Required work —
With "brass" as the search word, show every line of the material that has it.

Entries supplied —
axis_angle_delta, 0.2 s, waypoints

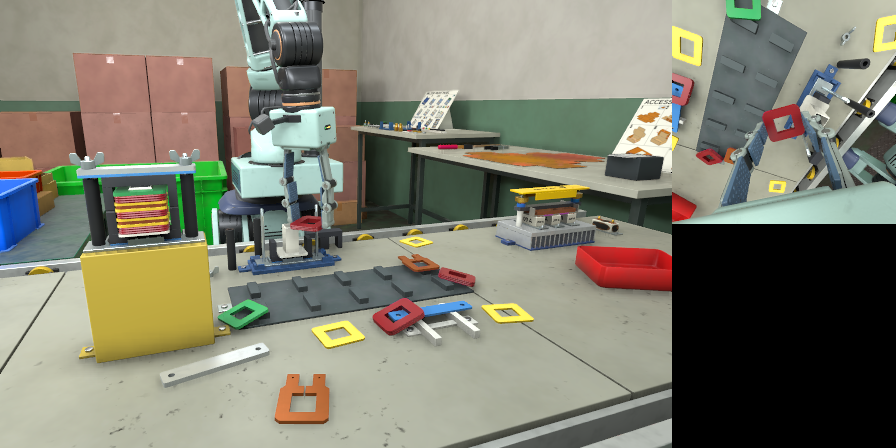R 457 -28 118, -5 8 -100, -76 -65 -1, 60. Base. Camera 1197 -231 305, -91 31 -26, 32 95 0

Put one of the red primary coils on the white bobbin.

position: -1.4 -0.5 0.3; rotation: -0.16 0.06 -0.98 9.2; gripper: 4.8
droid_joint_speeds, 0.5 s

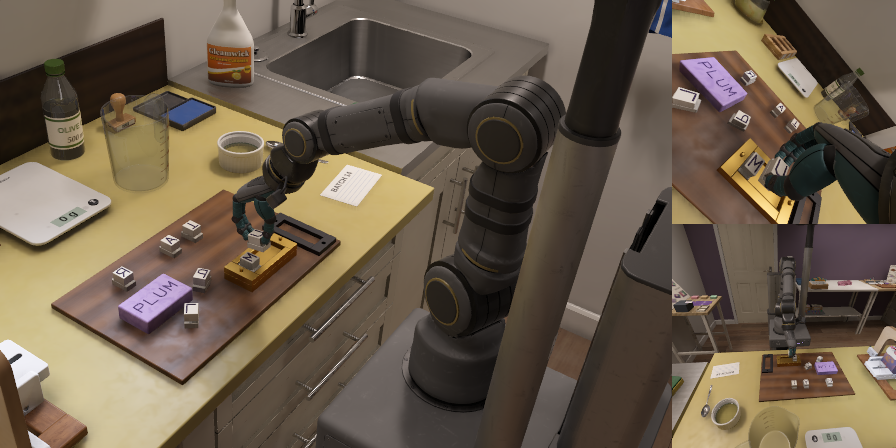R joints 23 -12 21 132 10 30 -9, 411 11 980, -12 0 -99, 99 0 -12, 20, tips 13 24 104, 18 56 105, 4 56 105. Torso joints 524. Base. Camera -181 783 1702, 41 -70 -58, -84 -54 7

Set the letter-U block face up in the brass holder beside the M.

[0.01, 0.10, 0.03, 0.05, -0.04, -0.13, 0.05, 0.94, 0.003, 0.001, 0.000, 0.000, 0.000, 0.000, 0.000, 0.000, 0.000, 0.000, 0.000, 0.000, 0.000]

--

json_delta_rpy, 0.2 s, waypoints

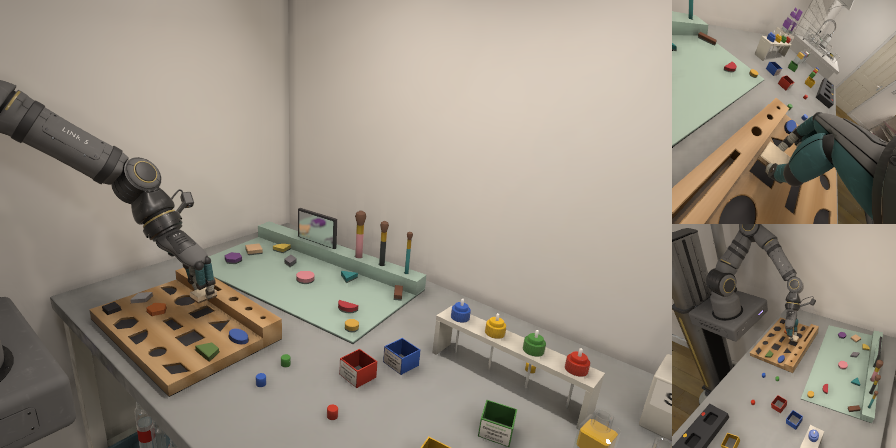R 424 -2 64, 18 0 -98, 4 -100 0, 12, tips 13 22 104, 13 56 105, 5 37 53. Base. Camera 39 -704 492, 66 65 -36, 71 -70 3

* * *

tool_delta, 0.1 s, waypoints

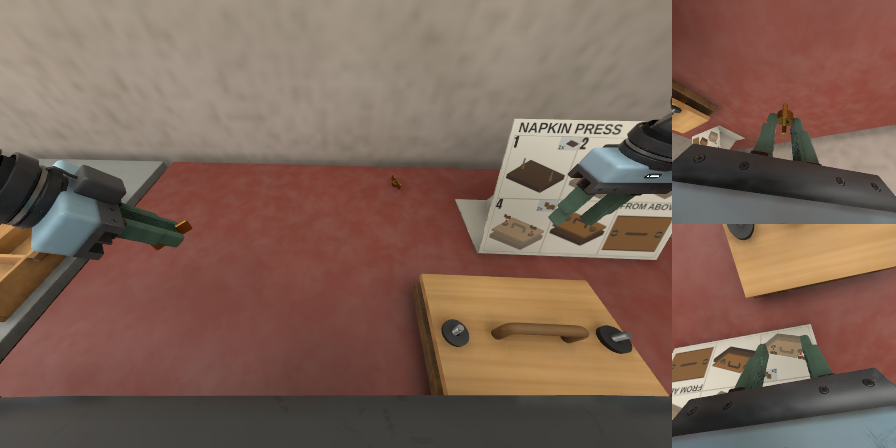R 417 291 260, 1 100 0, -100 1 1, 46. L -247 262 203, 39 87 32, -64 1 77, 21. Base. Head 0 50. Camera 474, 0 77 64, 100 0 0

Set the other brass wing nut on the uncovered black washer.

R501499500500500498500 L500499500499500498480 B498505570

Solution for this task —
Set the letter-U block face up in the brass holder beside the M.
Set the other brass wing nut on the uncovered black washer.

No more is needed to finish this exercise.